Adesso c’è un’alternativa per chi trova l’Alta Velocità Torino-Milano-Roma troppo costosa: arrivano i megabus. L’omonima compagnia, operante già da oltre un decennio in Usa e in Nord Europa, avvia infatti la sua attività nel centronord del nostro paese, con automezzi che trasportano un centinaio di persone, un prezzo low cost di 15 euro a tratta e tempi poco meno che doppi rispetto a quelli della AV. Ma con un inconveniente non da poco per le infrastrutture e l’ecologia del Belpaese: lo sdoganamento, pure incentivato ed istituzionalizzato, dell’incremento del traffico collettivo su gomma; con tanti saluti ai problemi di inquinamento e congestione connessi.

Esulta – insieme al governo – l’Associazione Nazionale Autotrasporto Viaggiatori, che auspica addirittura una forte crescita del comparto; sistema che invece, secondo l’ultimo Piano Generale Nazionale della Mobilità e dei Trasporti (2001, ormai preistoria), doveva essere addirittura ridimensionato fino all’abbandono.

Colpisce su questi temi (come su molto altro) l’insipienza e l’ignoranza del governo, soddisfatto; che non perde occasione per mostrare la propria incapacità e miopia politica, non solo sui temi territoriali ed infrastrutturali, ma in generale su qualsivoglia capacità di esprimere uno straccio di programmazione innovativa ed orientata ai problemi reali. A meno che questa capacità di vedere solo nel brevissimo periodo (il treno costa troppo? Prendete l’autobus!) senza alcuna strategia economica, né lettura delle conseguenze, non sia intenzionale; dettata dagli interessi finanziari speculativi, legati a varie lobby, non solo massoniche; evidentemente in grado di determinare le azioni dell’esecutivo.
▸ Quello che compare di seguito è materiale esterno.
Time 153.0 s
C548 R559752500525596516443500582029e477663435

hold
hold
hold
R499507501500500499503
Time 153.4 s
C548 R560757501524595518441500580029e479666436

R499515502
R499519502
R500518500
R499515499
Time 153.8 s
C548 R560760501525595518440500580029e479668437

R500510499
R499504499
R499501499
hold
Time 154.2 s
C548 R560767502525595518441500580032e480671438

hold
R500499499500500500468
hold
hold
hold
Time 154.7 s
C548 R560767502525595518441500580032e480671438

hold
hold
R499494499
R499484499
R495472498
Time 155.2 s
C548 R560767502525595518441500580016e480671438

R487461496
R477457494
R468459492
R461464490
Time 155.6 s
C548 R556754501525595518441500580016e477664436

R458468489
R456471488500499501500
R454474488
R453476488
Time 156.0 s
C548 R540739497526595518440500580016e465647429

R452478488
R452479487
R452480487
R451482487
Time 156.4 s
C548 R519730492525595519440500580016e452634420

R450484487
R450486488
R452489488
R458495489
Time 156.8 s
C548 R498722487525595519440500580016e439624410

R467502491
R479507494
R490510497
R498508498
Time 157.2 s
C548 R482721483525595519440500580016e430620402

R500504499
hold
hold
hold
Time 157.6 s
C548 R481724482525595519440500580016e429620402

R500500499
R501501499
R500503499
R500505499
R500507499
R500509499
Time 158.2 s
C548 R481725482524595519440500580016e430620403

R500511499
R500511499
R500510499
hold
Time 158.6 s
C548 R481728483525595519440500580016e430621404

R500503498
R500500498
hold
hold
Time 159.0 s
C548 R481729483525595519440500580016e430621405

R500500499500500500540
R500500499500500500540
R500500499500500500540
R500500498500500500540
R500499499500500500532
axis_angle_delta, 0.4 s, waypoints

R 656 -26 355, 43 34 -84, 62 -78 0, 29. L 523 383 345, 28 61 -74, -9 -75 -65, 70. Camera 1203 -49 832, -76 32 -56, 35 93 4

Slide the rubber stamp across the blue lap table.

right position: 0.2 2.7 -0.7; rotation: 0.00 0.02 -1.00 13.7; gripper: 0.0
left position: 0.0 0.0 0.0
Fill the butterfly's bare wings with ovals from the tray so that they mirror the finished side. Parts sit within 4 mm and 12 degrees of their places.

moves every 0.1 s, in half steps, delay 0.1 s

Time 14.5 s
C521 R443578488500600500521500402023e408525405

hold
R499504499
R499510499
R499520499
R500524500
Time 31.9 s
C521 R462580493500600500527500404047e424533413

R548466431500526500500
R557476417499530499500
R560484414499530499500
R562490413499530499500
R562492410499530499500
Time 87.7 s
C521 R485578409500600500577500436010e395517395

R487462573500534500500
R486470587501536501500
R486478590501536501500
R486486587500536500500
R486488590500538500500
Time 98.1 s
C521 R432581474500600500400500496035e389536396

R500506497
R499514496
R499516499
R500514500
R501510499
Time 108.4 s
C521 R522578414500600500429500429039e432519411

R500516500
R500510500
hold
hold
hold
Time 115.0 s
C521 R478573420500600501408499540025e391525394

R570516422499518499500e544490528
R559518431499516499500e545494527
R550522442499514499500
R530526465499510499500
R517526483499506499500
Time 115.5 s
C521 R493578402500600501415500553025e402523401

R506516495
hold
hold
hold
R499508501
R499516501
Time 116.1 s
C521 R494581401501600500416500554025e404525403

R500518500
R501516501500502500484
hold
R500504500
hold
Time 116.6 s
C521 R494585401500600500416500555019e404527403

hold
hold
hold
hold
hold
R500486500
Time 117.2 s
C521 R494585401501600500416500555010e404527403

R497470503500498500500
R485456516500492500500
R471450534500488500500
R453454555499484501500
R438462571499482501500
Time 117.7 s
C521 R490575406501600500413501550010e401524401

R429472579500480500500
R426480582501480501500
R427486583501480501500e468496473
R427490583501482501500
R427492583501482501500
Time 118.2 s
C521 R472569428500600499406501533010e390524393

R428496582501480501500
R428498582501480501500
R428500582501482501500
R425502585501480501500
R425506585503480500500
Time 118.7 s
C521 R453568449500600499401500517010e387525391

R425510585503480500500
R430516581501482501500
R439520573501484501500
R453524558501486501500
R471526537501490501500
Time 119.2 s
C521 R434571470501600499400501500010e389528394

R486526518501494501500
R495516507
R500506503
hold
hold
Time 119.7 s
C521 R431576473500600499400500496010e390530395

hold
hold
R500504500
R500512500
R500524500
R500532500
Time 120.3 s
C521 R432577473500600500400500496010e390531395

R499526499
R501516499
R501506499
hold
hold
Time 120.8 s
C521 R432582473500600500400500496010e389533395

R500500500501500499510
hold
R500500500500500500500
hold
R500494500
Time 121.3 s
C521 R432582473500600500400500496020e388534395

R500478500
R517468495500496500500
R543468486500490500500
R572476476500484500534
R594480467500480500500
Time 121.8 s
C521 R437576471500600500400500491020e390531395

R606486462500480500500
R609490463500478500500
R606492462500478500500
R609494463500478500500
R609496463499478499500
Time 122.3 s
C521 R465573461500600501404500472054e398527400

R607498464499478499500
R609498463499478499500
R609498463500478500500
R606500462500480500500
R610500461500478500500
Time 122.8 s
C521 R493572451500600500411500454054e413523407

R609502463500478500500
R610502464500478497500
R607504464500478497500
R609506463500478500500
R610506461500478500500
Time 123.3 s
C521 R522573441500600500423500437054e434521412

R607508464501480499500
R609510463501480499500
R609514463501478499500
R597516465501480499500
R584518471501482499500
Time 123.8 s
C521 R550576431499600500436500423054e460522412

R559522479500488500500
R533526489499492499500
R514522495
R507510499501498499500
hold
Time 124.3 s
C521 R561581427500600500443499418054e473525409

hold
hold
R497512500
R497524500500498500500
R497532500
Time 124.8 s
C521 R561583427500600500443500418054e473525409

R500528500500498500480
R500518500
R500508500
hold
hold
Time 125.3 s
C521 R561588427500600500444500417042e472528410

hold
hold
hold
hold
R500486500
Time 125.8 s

A parte infatti l’iniquità sociale del treno “più moderno e confortevole” accessibile solo agli abbienti (con sperequazioni esasperate dall’abolizione della quasi totalità degli intercity e interregionali) – e al di là del sostegno all’aumento di vettori programmaticamente superati e ad alto impatto, come i grandi bus – è da tempo che si registra il ritorno, soprattutto privato, al traffico su gomma, come conseguenza dei nuovi assetti ferroviari a dominanza TAV, e delle nuove condizioni funzionali e tariffarie.

Da Bologna o da Firenze, per esempio, raggiungere Roma e Milano in treno, frequentemente o periodicamente, è diventato sconveniente da quando gli Eurostar si sono ridenominati “Alta Velocità”, con abbassamento di qualche minuto nei tempi di percorrenza e costi del biglietto di viaggio più che raddoppiati. Il ritorno alla mobilità privata su gomma – specie della domanda a più forte connotazione sociale – riguarda il traffico regionale e locale del centro nord, per i motivi citati; con un generale sbilanciamento degli investimenti verso la modalità Alta Velocità, rispondente a quote assai basse dell’utenza. Ma avviene anche al sud, dove a fronte di incredibili tagli al settore, anche per la regionalizzazione del trasporto locale su ferro, si è registrato un crollo generalizzato degli investimenti.

In realtà, come per la politica urbanistica, una politica dei trasporti manca totalmente, fin dall’avvento nel 2001 della berlusconiana legge Obiettivo. Che oggi Cantone definisce “criminogena” e principale alimento “dell’enorme corruzione nazionale”. Ma che Renzi e Del Rio non hanno abolito, ma solo ridimensionato; solo per renderla più credibile dal punto di vista della credibilità economico finanziaria. Mentre giace in Parlamento la proposta di legge sul contenimento del consumo di suolo, si persiste con le vecchie logiche legate alle grandi opere inutili (compreso l’assurdo e devastante Sottoattraversamento TAV di Firenze, bloccato dalla magistratura ed evidentemente abusivo, progetto che Renzi conosce bene, ma non si decide a cancellare).

Oggi il rilancio del traffico su gomma collettivo costituisce l’ulteriore corollario di tutto ciò. Con tanti saluti all’ecologia e buona pace, oltre che del Santo Padre, anche di quegli eco-ottimisti, che non mollano il partito della nazione, ostinandosi a vedere il “bicchiere mezzo pieno”. Le condizioni sociali, economiche e territoriali impongono invece il ritorno a una categoria tanto ignorata quanto invisa al nostro premier: la pianificazione. Senza una programmazione territorializzata, mirata al paesaggio, anche le istanze della green economy e della smart city diventano occasioni per le scorrerie della speculazione finanziaria, più o meno corrotta, più o meno criminale.